The OFDM has the following main parameters (more fine-tuning parameters are in ofdm.cc/ofdm.h):

- Nfft: the Fast Fourier transfer size.
- Nc: the number of used sub-channels.
- Dx: frequency distance between pilots.
- Dy: time distance between pilots.
- Nsymb: number of symbols per OFDM frame.
- gi: Guard interval to remove the multipath effect.
- pilot_boost: to define pilot carriers' power in relation to data carriers' power.
- freq_offset_ignore_limit: the minimum value of sampling frequency and carrier frequency offset to be compensated.

- ofdm_pilot_configurator_first_row: Set the first row to data or pilot.
- ofdm_pilot_configurator_last_row: Set the last row to data or pilot.
- ofdm_pilot_configurator_first_col: Set the first column to data or pilot.
- ofdm_pilot_configurator_second_col: Set the second column to data or pilot.
- ofdm_pilot_configurator_last_col: Set the last column to data or pilot.
- ofdm_pilot_configurator_seed: The seed used in the pseudorandom data generator of the pilot sequence.
- ofdm_pilot_density: Pilot density (HIGH_DENSITY or LOW_DENSITY).
- ofdm_start_shift: Number of non-used subcarriers starting at 0 Hz.
- ofdm_channel_estimator: The channel estimation Method (Zero-Force or Least-Square).
- ofdm_channel_estimator_amplitude_restoration: Activate amplitude restoration (Yes, No). (only with M-PSK modulation)
- ofdm_LS_window_width: The least-Square window width.
- ofdm_LS_window_hight: The least-Square window height.
- bit_energy_dispersal_seed: The seed used in the pseudorandom data generator of the bit energy dispersal.
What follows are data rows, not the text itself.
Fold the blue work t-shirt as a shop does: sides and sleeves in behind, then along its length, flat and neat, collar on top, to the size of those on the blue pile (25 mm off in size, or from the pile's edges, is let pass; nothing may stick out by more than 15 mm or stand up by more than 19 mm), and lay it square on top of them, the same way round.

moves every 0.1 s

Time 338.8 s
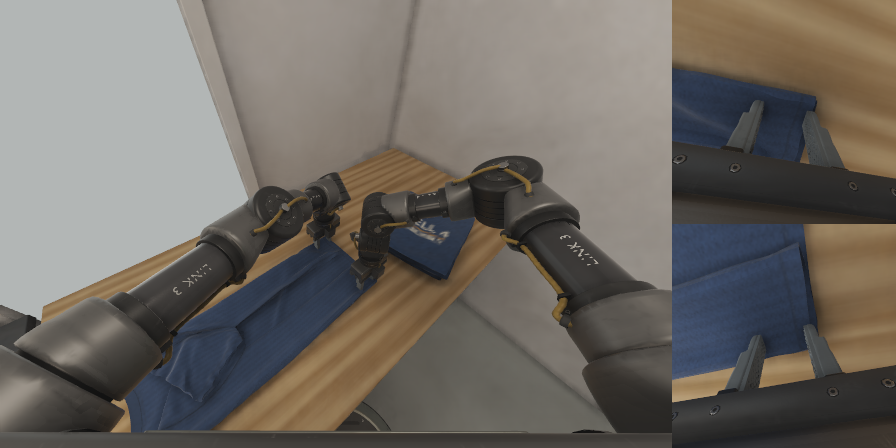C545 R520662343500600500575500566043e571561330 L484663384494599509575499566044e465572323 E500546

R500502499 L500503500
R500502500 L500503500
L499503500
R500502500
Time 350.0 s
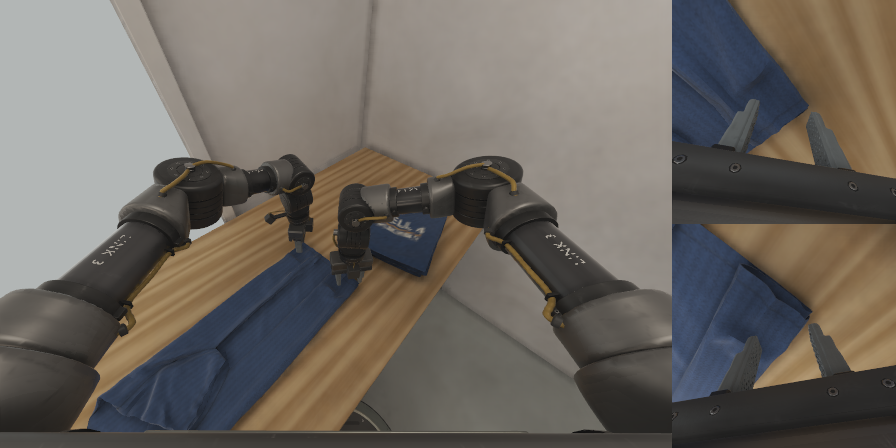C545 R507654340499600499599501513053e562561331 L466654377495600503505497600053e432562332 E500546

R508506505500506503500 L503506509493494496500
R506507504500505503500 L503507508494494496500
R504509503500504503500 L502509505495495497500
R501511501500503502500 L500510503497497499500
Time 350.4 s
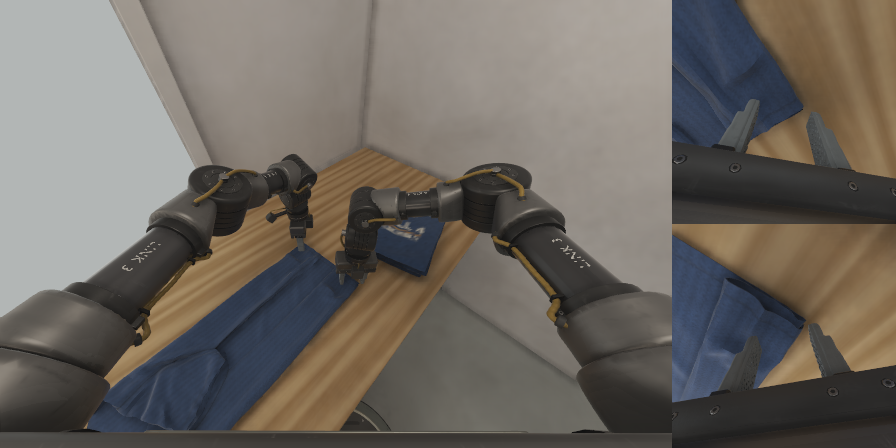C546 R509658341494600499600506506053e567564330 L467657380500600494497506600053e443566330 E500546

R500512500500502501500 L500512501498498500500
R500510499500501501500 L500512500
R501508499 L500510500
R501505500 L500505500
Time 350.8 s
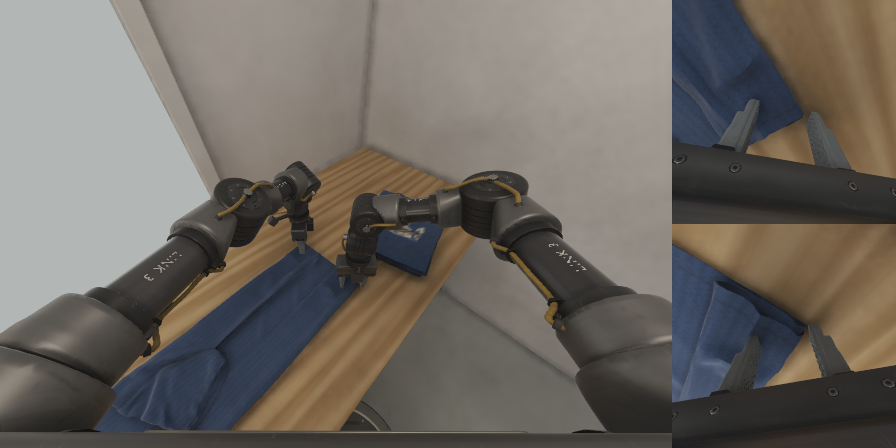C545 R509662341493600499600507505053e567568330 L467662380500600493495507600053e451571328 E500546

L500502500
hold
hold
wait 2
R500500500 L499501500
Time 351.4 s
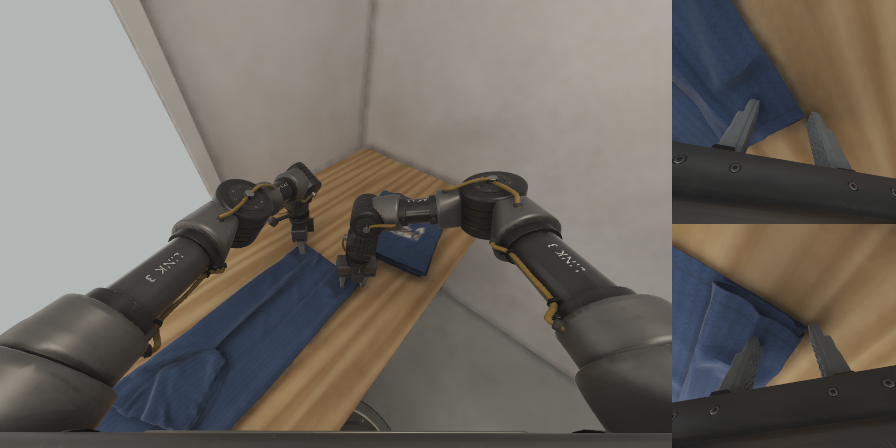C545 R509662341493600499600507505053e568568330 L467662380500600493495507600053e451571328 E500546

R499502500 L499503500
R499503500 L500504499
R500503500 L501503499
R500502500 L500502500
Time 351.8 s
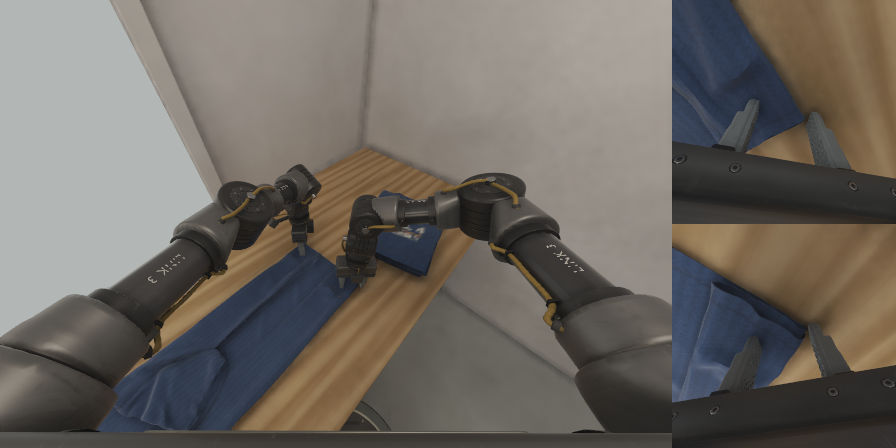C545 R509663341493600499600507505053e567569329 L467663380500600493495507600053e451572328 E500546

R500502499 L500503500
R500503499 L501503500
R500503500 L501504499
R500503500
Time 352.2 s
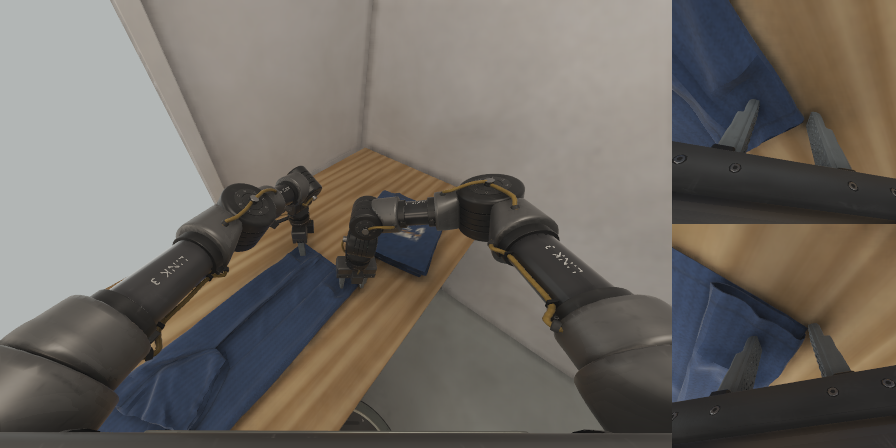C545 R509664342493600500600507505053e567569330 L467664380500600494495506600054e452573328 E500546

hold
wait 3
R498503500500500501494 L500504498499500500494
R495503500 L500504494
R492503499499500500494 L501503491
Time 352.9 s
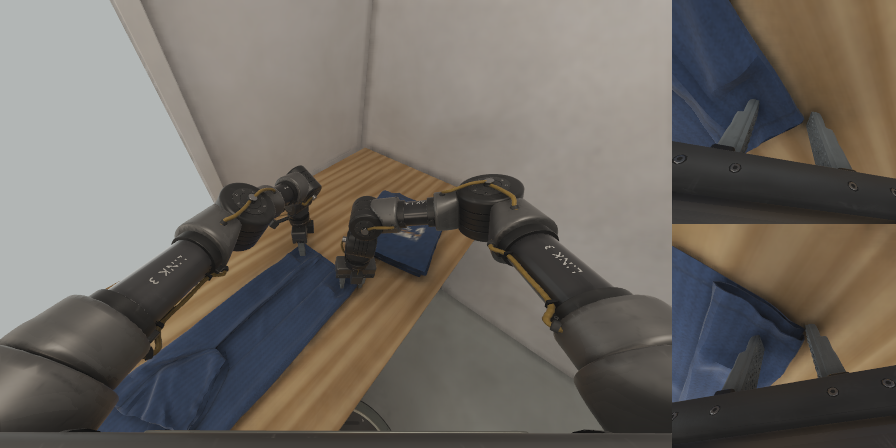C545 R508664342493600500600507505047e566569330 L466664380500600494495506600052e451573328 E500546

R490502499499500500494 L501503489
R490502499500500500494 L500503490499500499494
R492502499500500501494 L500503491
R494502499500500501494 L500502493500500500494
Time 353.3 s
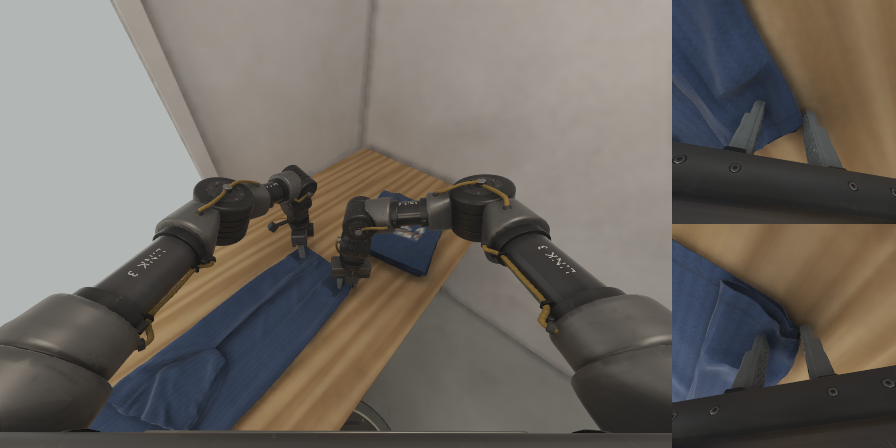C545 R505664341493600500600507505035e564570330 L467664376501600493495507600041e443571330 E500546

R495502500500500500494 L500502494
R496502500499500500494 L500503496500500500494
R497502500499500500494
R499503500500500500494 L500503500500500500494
The LDPC has the following main parameters:
- decoding algorithm: the decoding algorithm can be either the Sum-Product algorithm (SPA) or the Gradient Bit-Flipping (GBF)
- standard and framesize: the LDPC code deploys specially designed LDPC matrices of the size 1600 bits with three different code rates
- rate: the code rate that defines the protection level vs data rate (1/16, 2/16, 3/16, 4/16, 5/16, 6/16 8/16, 14/16).
- GBF_eta: the GBF LDPC decoder correction rate.
- nIteration_max: the number of maximum decoding iterations.

The outer code has the following options:
- outer_code: (CRC16_MODBUS_RTU or NO_OUTER_CODE)